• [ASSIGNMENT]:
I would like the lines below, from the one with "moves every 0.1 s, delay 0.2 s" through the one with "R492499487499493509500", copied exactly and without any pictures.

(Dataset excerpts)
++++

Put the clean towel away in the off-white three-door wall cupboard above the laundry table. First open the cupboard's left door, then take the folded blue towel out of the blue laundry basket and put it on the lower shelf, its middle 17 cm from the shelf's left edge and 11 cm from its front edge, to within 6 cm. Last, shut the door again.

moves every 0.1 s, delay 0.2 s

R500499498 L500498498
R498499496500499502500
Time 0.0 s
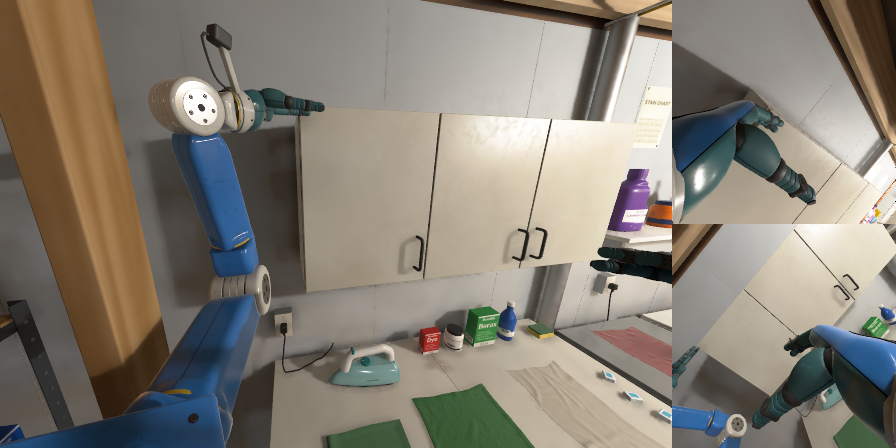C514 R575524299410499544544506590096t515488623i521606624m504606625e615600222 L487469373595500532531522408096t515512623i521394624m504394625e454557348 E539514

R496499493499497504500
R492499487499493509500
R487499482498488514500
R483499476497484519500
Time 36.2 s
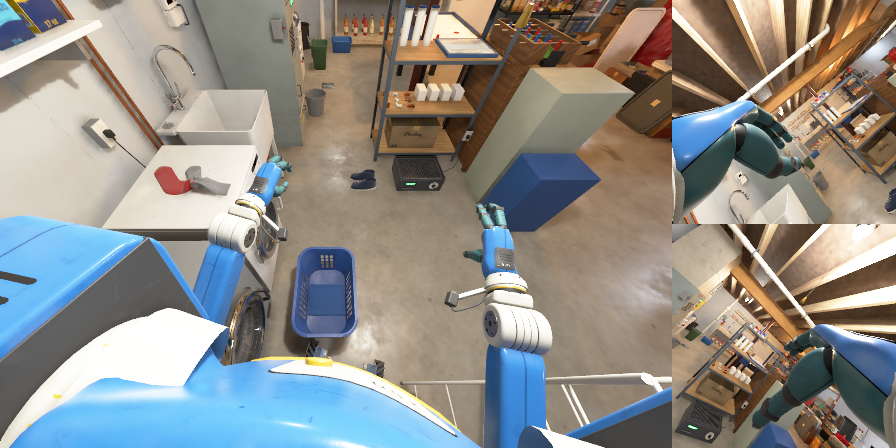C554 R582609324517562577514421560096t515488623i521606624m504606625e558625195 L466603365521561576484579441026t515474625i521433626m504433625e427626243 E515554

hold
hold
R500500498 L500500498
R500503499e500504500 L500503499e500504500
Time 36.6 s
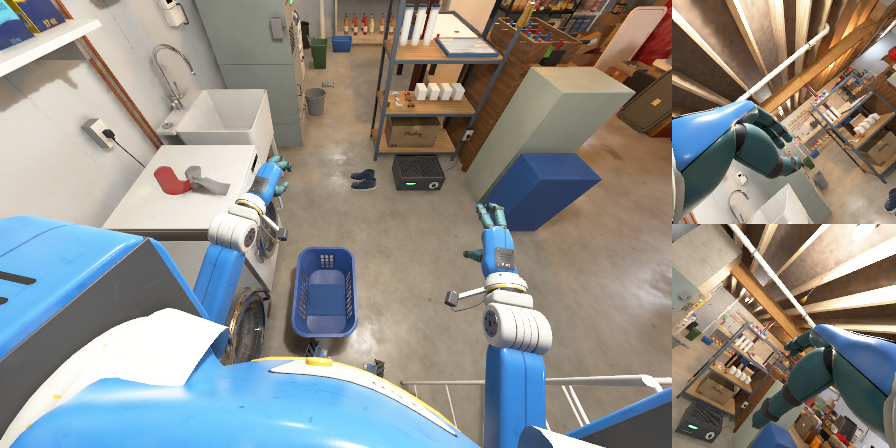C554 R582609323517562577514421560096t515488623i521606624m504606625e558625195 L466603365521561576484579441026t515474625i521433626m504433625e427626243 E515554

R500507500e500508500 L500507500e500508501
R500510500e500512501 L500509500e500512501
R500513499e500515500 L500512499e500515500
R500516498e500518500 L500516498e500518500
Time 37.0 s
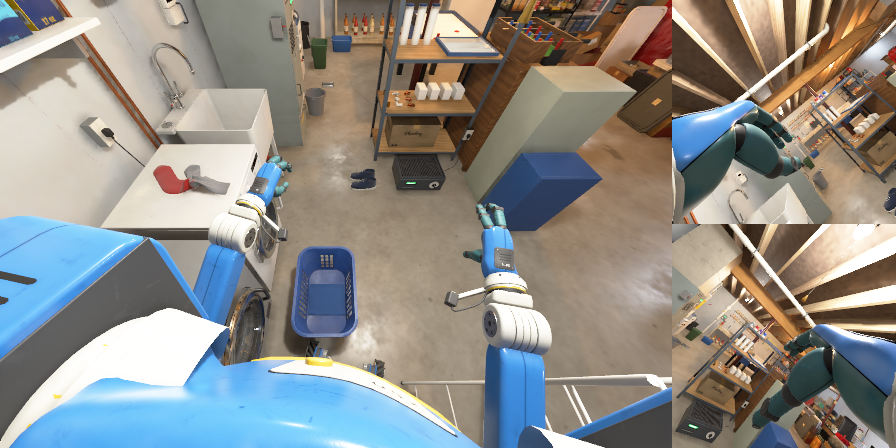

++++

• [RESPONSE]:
moves every 0.1 s, delay 0.2 s

R500499498 L500498498
R498499496500499502500
Time 0.0 s
C514 R575524299410499544544506590096t515488623i521606624m504606625e615600222 L487469373595500532531522408096t515512623i521394624m504394625e454557348 E539514

R496499493499497504500
R492499487499493509500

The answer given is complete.